It’s not unusual for health care to be selected by the Canadian public as a top election campaign issue. What is new this go around is the willingness of the Liberals and Conservatives to talk about it. Unlike the vague generalities characterizing their health care commitments in the last two federal elections, the two parties most likely to form government have been quick with some big-ticket commitments. We can probably thank the pandemic for that. It revealed the deficiencies in the health care system and shattered the over-riding obsession with spending restraint.

The main plank in the Conservative platform, released a couple of days into the campaign, is a promise to restore the six per cent a year accelerator to health transfers to the provinces. That’s the level that existed for a dozen years before the Trudeau Liberals followed through on the Harper government’s earlier plan and reduced the accelerator to the greater of nominal growth in the economy or three per cent.

The Conservatives claim that restoring the six per cent accelerator will cost the federal treasury $60 billion over ten years. The party’s platform – yet to be costed by the Parliamentary Budget Office (PBO) – also discusses long-term care and mental health. But aside from an extra $1 billion for indigenous mental health and drug treatment, it looks like the funding for other mental health and long-term care initiatives will come out of the increased provincial transfers.

The Liberal platform released this week looks to outbid the Conservatives, at least in the short run. The dollars start rolling in right away, with $6 billion this year for “eliminating backlog of surgeries and procedures” and $1 billion for a “COVID-19 Proof of Vaccination Fund.” There are additional smaller amounts this year to get things moving on these items to be rolled out over five years:

  • $3.2 billion five-year to expand access to family doctors and primary care teams;
  • $4.5 billion mental health transfer;
  • $4.3 billion on top of $3 billion long term care money announced in the spring budget;
  • $2.2 billion to ensure personal support workers are paid at least $25 an hour;
  • $1.1 billion for virtual care and “expanding access to care in rural areas.

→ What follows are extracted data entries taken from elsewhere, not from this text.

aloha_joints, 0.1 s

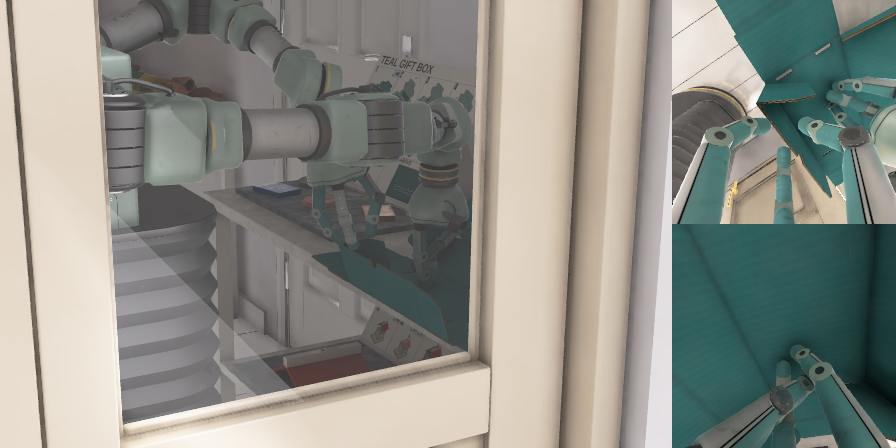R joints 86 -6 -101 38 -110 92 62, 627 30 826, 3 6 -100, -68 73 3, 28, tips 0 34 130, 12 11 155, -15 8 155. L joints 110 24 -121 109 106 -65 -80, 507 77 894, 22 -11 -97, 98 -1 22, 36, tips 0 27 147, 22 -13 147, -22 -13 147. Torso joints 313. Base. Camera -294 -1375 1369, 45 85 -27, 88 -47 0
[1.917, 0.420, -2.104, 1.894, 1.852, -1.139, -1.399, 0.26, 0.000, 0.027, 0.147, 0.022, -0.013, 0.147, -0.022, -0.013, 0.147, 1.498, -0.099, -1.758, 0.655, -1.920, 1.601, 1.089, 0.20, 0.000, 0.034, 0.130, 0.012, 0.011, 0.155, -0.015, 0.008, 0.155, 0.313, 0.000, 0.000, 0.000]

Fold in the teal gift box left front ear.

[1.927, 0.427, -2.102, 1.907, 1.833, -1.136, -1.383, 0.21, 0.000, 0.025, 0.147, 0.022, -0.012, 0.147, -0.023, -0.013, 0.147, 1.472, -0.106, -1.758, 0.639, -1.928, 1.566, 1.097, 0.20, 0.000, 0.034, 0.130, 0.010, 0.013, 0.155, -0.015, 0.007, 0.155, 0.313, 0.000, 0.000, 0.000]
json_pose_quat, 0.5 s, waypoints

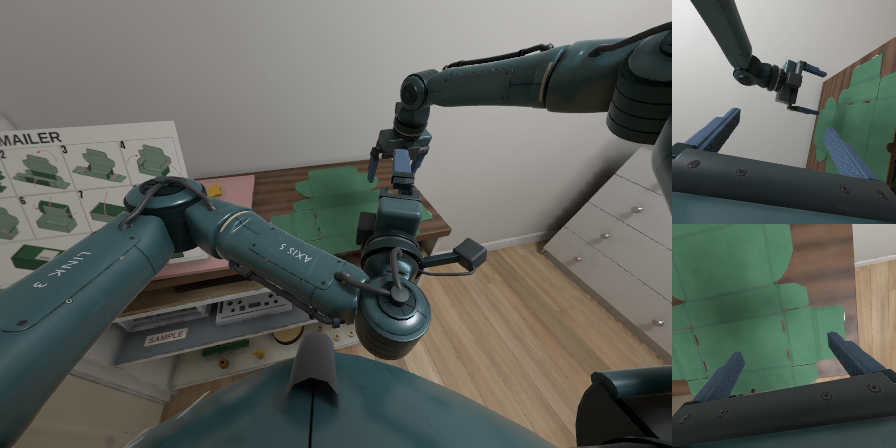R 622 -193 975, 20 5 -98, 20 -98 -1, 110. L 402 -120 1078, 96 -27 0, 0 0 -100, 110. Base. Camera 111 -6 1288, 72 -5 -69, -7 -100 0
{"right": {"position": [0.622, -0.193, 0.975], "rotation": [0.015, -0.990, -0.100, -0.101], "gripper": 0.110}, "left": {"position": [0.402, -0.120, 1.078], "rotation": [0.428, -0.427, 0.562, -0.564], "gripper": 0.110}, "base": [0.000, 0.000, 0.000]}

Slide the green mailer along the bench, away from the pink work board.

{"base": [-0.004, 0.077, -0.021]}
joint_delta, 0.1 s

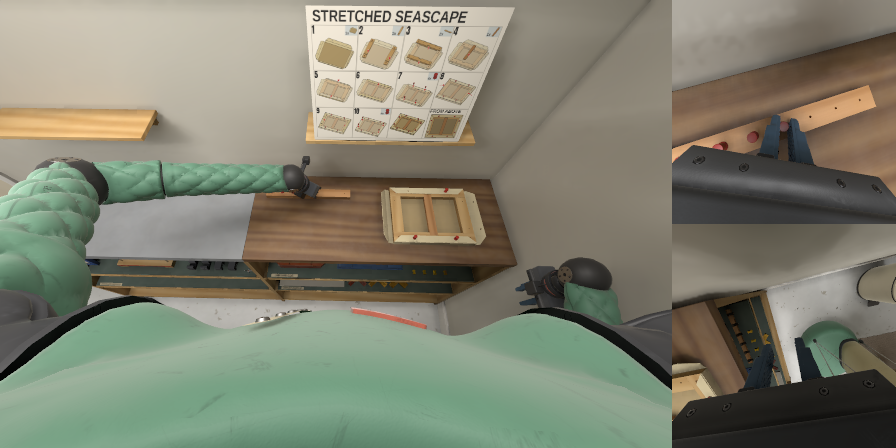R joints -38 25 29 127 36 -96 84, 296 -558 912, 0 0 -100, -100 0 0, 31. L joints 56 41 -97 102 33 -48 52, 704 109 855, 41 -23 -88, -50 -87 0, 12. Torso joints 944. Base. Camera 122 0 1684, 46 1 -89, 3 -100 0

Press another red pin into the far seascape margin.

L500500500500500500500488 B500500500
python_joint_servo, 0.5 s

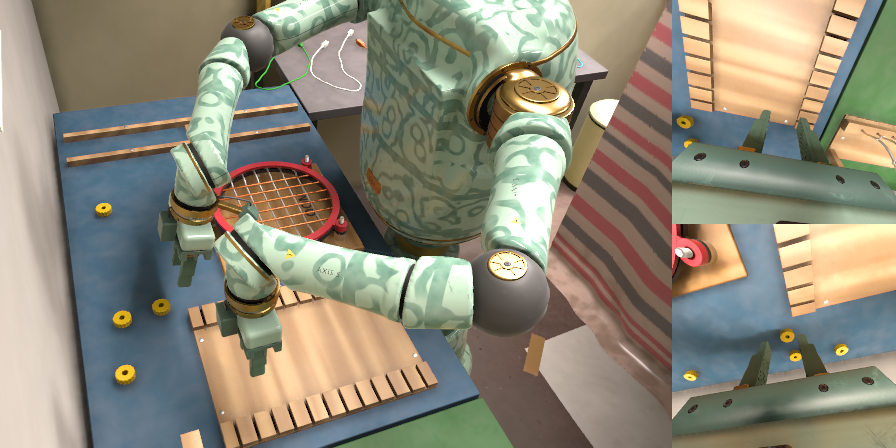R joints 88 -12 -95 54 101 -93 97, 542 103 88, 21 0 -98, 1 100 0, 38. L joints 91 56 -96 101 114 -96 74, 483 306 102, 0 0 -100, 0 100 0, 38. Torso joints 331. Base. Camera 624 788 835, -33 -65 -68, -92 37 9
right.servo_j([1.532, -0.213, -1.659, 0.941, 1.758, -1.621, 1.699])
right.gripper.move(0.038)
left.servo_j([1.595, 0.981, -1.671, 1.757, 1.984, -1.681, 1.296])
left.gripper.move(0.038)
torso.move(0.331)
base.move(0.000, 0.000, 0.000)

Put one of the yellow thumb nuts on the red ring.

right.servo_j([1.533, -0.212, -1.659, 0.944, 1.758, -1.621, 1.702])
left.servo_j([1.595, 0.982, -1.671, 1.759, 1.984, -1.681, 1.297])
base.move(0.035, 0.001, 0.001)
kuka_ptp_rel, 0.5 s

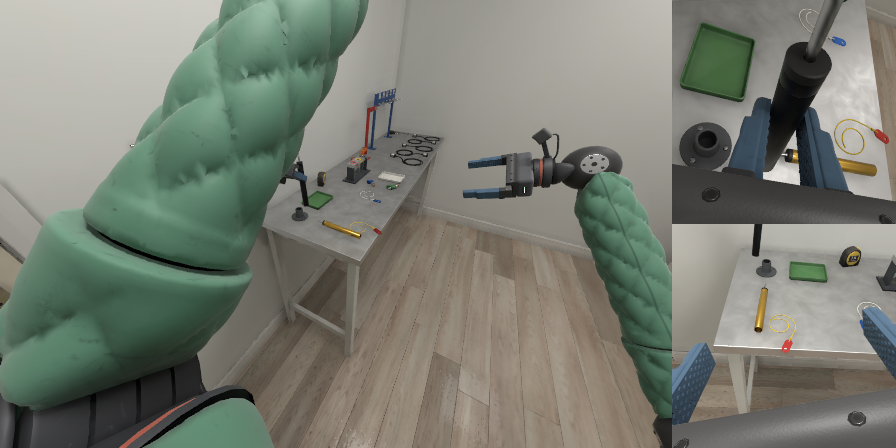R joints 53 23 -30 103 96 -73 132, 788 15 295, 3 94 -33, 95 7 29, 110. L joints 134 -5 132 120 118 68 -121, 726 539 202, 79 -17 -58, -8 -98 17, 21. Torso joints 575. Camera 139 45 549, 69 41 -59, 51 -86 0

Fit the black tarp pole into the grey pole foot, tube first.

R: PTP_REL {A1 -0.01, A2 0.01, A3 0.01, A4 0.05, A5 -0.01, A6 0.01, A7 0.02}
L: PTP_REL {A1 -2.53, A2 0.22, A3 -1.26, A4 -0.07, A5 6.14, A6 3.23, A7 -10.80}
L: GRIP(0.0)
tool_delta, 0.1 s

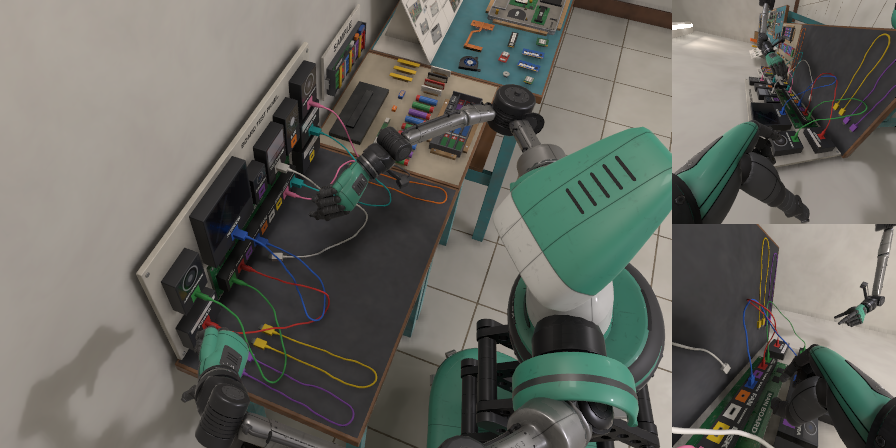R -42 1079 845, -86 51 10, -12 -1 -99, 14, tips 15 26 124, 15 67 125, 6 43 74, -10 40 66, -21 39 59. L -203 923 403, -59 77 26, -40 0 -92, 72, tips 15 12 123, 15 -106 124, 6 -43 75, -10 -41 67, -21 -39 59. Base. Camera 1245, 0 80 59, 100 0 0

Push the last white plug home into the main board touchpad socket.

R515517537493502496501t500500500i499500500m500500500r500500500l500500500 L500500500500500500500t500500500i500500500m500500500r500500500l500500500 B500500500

All together, the health care promises in the Liberal platform add up to $25 billion over five years. The increase to six per cent in provincial transfers promised by the Conservatives would, by rough calculation, cost no more than $18 billion over five years. The NDP has yet to release costing for its platform beyond its commitment for national pharmacare. The PBO has estimated the cost of the NDP plan at $38.5 billion over four years, putting the NDP in top spot in the health spending race on that promise alone.

The politics of it

Party platform commitments on federal health spending are only the beginning of the political machinations. Although the Liberals and Conservatives have abandoned their penny-pinching pasts, they are nowhere close to meeting the demands of the provinces, reiterated in a letter to all party leaders at the outset of the campaign. The provinces want an immediate increase of $28 billion to bring the federal share of health spending to 35 from the 22 per cent pre-pandemic share.(COVID-related spending, much of it coming from Ottawa, would produce a higher federal share for 2020 and 2021).

According to a analysis for the website Finances of the Nation, the Conservative proposal could raise the post-pandemic federal share to, at most, 27 per cent and that wouldn’t happen for some years. That percentage, if it comes about, would be a far cry from an earlier suggestion, reported here, that the Conservatives would increase federal funding to 50 per cent.

Despite the about face, the current Conservative promise is likely to be preferred by most provinces over the richer Liberal or NDP offerings. That’s because the Conservatives are content to transfer funds with no strings attached. For its part the NDP wants to spend big on a national drug plan – towards which most provinces are lukewarm – and the Liberals tend to pursue “national standards” by targeting increased spending to specific areas through federal-provincial agreements.

A factor that could blur the lines between the two approaches is the always-volatile vote in Quebec where the popular Francois Legault has been leading the Premiers’ campaign for an unconditional increase to 35 per cent. Going into the campaign the Conservatives with 10 seats and the Bloc Quebecois with 32 were all in with Legault’s no strings approach. If the Liberals and NDP want to add to their seat count, or even keep what they have, they may end up fudging the strings-attached issue. As for the Conservatives, they could suddenly decide that the six per cent increase is negotiable – upward toward something more closely resembling provincial demands.

Whatever happens, pledges by all of the major parties to increase health spending is good news for the Nova Scotia government. An influx of new federal money will make the Houston government’s health care “fix” more affordable. On the political downside, if a satisfactory fix doesn’t happen despite the windfall from the feds, the Nova Scotia PCs will have no one to blame but themselves.